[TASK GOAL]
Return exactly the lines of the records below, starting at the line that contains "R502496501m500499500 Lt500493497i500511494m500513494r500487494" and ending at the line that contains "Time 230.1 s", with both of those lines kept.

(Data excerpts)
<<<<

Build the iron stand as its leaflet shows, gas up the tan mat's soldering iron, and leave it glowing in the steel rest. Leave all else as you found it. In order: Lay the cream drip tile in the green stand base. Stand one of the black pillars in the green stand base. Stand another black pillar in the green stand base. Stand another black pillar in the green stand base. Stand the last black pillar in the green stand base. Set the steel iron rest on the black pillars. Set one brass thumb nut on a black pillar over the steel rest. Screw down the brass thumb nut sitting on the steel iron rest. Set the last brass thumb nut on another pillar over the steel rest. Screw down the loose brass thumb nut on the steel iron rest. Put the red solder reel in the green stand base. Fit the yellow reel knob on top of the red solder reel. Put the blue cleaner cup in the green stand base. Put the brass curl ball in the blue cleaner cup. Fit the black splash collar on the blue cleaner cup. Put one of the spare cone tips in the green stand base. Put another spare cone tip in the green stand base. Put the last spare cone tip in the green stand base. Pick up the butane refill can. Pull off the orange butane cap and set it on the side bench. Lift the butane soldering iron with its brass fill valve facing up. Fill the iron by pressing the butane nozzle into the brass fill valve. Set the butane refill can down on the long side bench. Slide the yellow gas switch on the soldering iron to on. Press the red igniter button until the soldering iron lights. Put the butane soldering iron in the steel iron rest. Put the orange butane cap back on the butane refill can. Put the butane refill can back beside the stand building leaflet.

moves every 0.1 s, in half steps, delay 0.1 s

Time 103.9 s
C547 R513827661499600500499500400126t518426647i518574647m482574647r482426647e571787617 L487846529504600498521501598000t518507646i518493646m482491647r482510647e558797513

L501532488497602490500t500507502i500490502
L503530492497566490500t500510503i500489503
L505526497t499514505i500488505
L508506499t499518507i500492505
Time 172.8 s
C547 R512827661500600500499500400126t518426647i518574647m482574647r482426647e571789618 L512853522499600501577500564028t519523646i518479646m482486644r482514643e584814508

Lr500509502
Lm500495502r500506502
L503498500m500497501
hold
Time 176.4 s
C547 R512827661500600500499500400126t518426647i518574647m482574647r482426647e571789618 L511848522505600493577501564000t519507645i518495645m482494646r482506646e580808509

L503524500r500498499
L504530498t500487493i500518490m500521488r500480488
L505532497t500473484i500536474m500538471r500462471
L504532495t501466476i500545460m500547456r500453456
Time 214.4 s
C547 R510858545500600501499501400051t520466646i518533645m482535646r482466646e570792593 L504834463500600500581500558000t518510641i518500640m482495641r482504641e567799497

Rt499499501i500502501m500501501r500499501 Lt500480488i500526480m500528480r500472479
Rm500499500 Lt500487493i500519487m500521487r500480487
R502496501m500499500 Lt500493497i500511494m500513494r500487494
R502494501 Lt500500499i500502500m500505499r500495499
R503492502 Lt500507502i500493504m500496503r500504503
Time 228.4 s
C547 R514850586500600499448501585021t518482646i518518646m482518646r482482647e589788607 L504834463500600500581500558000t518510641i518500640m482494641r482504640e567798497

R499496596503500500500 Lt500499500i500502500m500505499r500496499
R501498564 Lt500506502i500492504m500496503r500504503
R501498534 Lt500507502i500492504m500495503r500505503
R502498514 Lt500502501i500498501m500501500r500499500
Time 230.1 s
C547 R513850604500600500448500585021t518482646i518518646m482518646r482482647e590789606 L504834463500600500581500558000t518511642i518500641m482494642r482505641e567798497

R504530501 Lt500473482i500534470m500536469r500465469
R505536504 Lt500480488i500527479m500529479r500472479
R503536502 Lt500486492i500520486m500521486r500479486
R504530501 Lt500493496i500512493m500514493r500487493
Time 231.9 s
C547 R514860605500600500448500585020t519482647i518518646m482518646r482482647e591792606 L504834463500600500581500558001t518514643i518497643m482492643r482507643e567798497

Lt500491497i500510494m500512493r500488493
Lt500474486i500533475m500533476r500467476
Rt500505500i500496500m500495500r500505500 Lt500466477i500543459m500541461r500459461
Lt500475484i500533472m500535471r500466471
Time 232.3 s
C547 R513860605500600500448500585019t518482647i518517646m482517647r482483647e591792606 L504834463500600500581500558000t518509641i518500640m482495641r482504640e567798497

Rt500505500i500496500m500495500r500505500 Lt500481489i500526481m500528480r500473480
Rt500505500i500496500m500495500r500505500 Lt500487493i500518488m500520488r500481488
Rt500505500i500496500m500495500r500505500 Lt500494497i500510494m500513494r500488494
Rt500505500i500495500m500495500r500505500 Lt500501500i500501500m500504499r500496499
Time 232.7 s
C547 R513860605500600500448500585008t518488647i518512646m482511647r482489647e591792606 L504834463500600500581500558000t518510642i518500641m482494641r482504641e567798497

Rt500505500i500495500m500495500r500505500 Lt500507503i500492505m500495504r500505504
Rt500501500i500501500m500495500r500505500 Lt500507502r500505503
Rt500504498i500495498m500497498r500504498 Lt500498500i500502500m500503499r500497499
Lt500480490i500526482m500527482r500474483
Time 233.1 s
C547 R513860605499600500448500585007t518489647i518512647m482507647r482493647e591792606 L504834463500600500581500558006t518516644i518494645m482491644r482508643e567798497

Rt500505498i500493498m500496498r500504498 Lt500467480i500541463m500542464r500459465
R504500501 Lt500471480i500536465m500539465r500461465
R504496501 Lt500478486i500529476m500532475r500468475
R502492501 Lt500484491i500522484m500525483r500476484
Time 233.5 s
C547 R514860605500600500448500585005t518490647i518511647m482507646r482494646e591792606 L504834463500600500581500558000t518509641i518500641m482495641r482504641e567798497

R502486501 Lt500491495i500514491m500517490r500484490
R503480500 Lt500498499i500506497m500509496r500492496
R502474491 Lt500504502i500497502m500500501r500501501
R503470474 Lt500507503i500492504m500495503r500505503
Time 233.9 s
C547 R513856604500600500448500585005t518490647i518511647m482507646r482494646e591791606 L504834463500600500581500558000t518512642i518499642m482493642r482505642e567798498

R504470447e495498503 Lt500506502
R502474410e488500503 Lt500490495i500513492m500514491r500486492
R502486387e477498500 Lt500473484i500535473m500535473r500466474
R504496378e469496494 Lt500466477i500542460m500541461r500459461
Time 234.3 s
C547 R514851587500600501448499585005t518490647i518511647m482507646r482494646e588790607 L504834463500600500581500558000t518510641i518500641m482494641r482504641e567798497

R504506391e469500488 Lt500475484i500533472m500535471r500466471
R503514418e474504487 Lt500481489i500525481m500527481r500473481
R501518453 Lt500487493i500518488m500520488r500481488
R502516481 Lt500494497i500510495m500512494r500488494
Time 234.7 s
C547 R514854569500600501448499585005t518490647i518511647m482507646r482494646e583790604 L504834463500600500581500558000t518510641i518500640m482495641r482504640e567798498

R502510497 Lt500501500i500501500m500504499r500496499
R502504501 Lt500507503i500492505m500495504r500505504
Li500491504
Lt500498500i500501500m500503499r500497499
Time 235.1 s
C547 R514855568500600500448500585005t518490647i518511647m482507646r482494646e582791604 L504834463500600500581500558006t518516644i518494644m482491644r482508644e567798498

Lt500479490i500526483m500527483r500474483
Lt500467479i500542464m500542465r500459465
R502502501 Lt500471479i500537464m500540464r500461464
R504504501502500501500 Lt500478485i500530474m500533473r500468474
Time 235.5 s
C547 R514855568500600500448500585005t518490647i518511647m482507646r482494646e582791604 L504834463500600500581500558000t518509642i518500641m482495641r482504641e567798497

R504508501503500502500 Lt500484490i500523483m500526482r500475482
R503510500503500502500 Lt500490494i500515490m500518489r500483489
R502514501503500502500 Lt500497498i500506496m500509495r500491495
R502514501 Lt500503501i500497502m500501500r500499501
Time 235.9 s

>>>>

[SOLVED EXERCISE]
R502496501m500499500 Lt500493497i500511494m500513494r500487494
R502494501 Lt500500499i500502500m500505499r500495499
R503492502 Lt500507502i500493504m500496503r500504503
Time 228.4 s
C547 R514850586500600499448501585021t518482646i518518646m482518646r482482647e589788607 L504834463500600500581500558000t518510641i518500640m482494641r482504640e567798497

R499496596503500500500 Lt500499500i500502500m500505499r500496499
R501498564 Lt500506502i500492504m500496503r500504503
R501498534 Lt500507502i500492504m500495503r500505503
R502498514 Lt500502501i500498501m500501500r500499500
Time 230.1 s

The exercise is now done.